Tuesday, July 29, 2008

The Joys of Parenting...or learning about it


As you all know, I work at a day care. There are quite a few little tikes, complete with totally different needs and personalities. Let me give you the breakdown: Morgie-moo is 8 months old -- she's teething, learning to eat some new foods and successfully crawled yesterday. She's cute and chubby, but gets jealous if anyone comes near you when you're holding her. Next is Ayo -- a tiny-tot with cute lamb hair, he hates going to bed. He cries if he sees a blanket.
Then you have the two cute blond chubby ones: Kyler and Zilli-zoo. Though they're not related, they look like they could be. There's a remarkable difference in communication between the two: Zillia is younger, but has a HUGE vocabulary. She and I are buddies (because I read her stories) and when I come to work she screams with glee "Kissina, Kissina". [Close enough for me] Kyler on the other hand does little more than grunt like a cow. I have taught him to rub his belly to say "please" when he wants something though, and I'm very happy about that.
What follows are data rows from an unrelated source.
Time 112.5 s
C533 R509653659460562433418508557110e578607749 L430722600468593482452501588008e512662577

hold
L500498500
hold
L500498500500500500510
Both these tikes are happy-go-lucky for the most part and give great cuddly hugs.
Then you have Zachie, Winter, Koda and Katie. They are the 2-3 year olds. Koda is almost mute (meaning he's a quiet kid) but he loves dinosaurs and buzz lightyear. Zachie delights in the reaction he gets when he steals toys from other kids. He's a bit mischevious, but sweet in his own right. He can surprise me sometimes by how sharing he can be, but it's never a surprise when someone's crying about a stolen toy as to WHO stole it. I chase him around a lot retrieving said stolen toys. Winter is my drama queen. She's very cute, but falls in a heap of sobs on the floor when anything doesn't go her way. The sobs usually get louder if you pay attention to her, but if you ignore her, she's soon her happy cute self again. Katie rattles off all the time, but I can't really understand her. Her mom makes a great effort to keep her hair done, which always makes her look cute. She loves to read and will often sit with a book mumbling nonesense outloud to herself.
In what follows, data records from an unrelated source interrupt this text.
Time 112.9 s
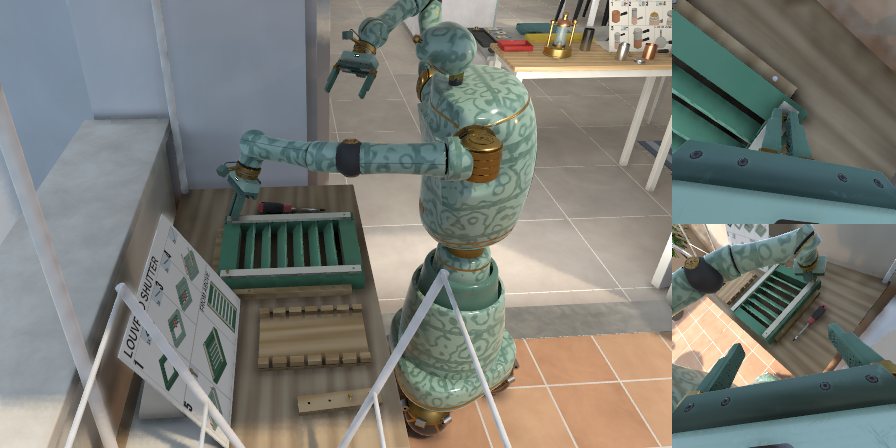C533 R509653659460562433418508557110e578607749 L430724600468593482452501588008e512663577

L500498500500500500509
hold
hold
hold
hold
Then you have Adam and Kennedy...the four year olds. They have a "hee-hee-haw-haw-wahhhh!" relationship. Atleast several times a day I will momentarily ban them from playing with each other because they've made each other upset and angry and are fighting. Usually, they are fairly well behaved and expert tattlers.
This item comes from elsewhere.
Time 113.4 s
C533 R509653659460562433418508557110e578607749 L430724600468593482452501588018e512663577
Then there are Joshua and Matthew. Joshua is actually a great help -- he's mature and keeps track of the kids, intervenes when two kids are fighting and can be my "eyes and ears" if I'm taking a kid to time out. He is also a tattler, but with nothing to gain from it, so generally he's just telling me what really happened.
Matthew is a little older, and I am currently trying to help him buckle down and do his piano practicing. It has taught me a valuable lesson: kids don't like piano practicing, but it's good for them. He's slowly learning how to sing along with the notes (since he has to say their names out loud when he plays them). I've decided that I am going to suffer through trying to get my kids to do piano practice, even if they don't like it, because I like singers. I remind myself when things get tough, that Matthew...and the others, have not become the wonderful people they're going to become yet, and to be patient.
The job has been an invaluable experience for me. For one, I am able to change multiple poopy diapers now without gagging, and I've learned that kids are constantly changing. You have to take each day at a time and not let yourself get overwhelmed.
It has increased my testimony that God wants us to learn something as parents, and raising children will likely teach us things that nothing else could if we're willing to turn to God to find out what He wanted us to learn.